Though the project was award-winning in Berlin, it was not feasible back in Brooklyn. At the time, NYC Parks Commissioner Robert Moses thought Lay’s plans were too expensive and hired Gilmore Clarke and Michael Rapuano, known for their design of Flushing Meadows, for an alternative design. Essentially, most of Lay’s plan was scrapped, leaving behind the Pratt-White athletic field, the “U” and the loop. Other components such as the golf course, model airfield and opportunities for boating and water-based sports are in the park today. Playgrounds, nature trails, a nature center, bicycle pathways and the Carmine Carro Community Center were also added to the park’s recreational facilities in the following decades.

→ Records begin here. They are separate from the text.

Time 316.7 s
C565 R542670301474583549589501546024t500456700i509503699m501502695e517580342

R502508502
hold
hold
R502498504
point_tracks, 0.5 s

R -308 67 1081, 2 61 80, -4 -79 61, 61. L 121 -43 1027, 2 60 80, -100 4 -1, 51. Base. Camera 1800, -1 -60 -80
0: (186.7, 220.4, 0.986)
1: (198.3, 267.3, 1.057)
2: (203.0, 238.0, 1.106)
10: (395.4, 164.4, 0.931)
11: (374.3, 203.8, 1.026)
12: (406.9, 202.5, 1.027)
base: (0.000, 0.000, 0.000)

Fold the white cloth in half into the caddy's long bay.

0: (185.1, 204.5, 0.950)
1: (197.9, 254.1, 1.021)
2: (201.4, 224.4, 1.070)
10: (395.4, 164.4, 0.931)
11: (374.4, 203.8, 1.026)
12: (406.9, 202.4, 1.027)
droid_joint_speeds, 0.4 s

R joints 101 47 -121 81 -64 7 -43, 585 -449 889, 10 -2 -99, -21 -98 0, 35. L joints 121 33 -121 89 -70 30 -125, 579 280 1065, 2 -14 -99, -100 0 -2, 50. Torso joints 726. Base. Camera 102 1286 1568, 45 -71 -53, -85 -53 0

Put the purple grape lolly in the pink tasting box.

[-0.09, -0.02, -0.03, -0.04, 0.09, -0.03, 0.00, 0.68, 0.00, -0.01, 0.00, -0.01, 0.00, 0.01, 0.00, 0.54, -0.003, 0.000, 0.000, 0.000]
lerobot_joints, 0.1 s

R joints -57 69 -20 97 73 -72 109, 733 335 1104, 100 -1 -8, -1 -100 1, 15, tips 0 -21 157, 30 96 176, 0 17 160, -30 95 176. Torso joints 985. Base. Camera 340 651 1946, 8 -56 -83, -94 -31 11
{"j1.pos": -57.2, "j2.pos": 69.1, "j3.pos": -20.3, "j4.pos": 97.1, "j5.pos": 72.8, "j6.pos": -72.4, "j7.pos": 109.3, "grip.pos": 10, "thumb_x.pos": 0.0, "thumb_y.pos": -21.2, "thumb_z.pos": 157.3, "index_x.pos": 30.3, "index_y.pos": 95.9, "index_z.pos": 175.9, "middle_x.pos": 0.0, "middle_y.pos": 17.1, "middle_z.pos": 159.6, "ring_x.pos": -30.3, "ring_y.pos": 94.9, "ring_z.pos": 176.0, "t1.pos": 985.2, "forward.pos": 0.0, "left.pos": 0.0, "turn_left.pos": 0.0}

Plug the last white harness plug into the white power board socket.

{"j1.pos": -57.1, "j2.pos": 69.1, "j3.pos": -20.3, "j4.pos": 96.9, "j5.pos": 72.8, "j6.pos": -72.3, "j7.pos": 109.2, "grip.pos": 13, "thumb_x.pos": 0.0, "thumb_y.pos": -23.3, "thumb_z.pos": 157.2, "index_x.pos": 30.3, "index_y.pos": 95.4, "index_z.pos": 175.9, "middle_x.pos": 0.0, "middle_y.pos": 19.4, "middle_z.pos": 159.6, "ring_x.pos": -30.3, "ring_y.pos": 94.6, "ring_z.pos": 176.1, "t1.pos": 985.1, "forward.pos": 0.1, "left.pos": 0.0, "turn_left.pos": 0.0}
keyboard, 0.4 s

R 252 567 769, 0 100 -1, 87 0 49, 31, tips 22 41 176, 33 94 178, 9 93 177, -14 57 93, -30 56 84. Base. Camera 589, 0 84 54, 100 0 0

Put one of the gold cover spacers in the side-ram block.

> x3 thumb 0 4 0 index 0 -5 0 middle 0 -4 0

“Knowing that Marine Park has an Olympic medal in its history makes me even prouder to advocate for its betterment every day,” said Maria Carro D’Alessandro, chairperson of the Marine Park Alliance (MPA). “I feel that the passion we have for the park is like an Olympic torch, carried forward across generations since the beginning – I think of my parents every time I walk in the park. The MPA aims to make 2022 a big leap forward in what we can do for the park and its community members with a greater diversity of programming, conservation efforts and appreciation for a place that feels like home for so many of us.”